I was fortunate to spend my formative years at the West Brom in the club’s academy. I was there from the age of seven and received a great footballing education. I still speak to most of my coaches that I had at a young age there, even now.

Dean initially brought me to Walsall when I left West Brom, and he has been a key factor throughout my development. He knows to get onto me if need a kick up the arse, or he will compliment me if I need an arm over my shoulder.

Above all, he is a great man manager. He quickly finds your strengths and weaknesses as a player and knows how to get you performing.

He gets the balance of praise and constructive criticism just right, in order to get the very best out of the individuals in the team.

I would say recently is the best I have performed in my career and my Player of the Month nomination for December was recognition of the work me and my Brentford teammates have been doing.
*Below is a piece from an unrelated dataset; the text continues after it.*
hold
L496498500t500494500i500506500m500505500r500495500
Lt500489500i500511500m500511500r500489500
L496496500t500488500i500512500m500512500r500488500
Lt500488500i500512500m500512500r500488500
It feels like a real group effort every time we go out on the pitch and that has shown both on and off the field.

At the same time as myself being nominated for an award before Christmas my teammate, Lasse Vibe, was in the mix for the PFA Player of the Month prize.

We have players who are topping stats charts left, right and centre and we have some real depth and versatility in the team. This means we can attack from all areas, whereas in the past we have maybe been reliant on one or two individuals.

Personally, I like to get on the ball and make things happen, helping the team to score goals by creating chances. I think I could probably add more goals to my game by getting behind the opposition defence more regularly.

I’ve scored four times this season, so far, but this is something I’m working on in training with the coaching staff at Brentford. We do a lot of work with video analysis to help me and improve this aspect of my game, but it is a work in progress.

Stats are a well known aspect of the backroom work at the club. Personally, I don’t read into them as much as others. I’m a player who prefers to be visual, making decisions and reacting based ‘on the eye’, rather than through what the data says.

It is good when you feel you are in positive form and you consider yourself to be in a good place, then the stats back it up. I prefer to see it as a secondary option, rather than a first.

Having said that, in terms of recruitment, it has shown to be a success time and time again through the players that the club have signed from lower divisions and abroad – there is a lot of talent to be found outside the top English leagues.

I have fond memories from my time with Walsall and being nominated for League One Player of the Year in my final season is probably the best moment of my career to date, alongside signing for Brentford.

However, I also hold a lot of pride in representing my heritage country, Saint Kitts and Nevis .

It is a very fulfilling ambassadorial role, in terms of giving hope and confidence to the youth of the country. Whether it is through football or something else, it is possible to provide for your family and that is the message I like to send.

Every time I go back there I try to motivate them a little bit more.

From a football perspective, it is a different culture and a new style. I think that has helped my game. It is a lot more physical and rough. You get kicked about and you have to learn to deal with that.

Playing for my country means a lot to me because of my family history. If I am there actively with football it gives me the chance to get involved with the people and their community.

Away from the pitch I am also involved in the Kick It Out campaign, which is a role that is very important to me.

I remember growing up and being a young boy wanting to be a professional footballer. It is extremely important that we continue to try and bridge the gap in today’s game.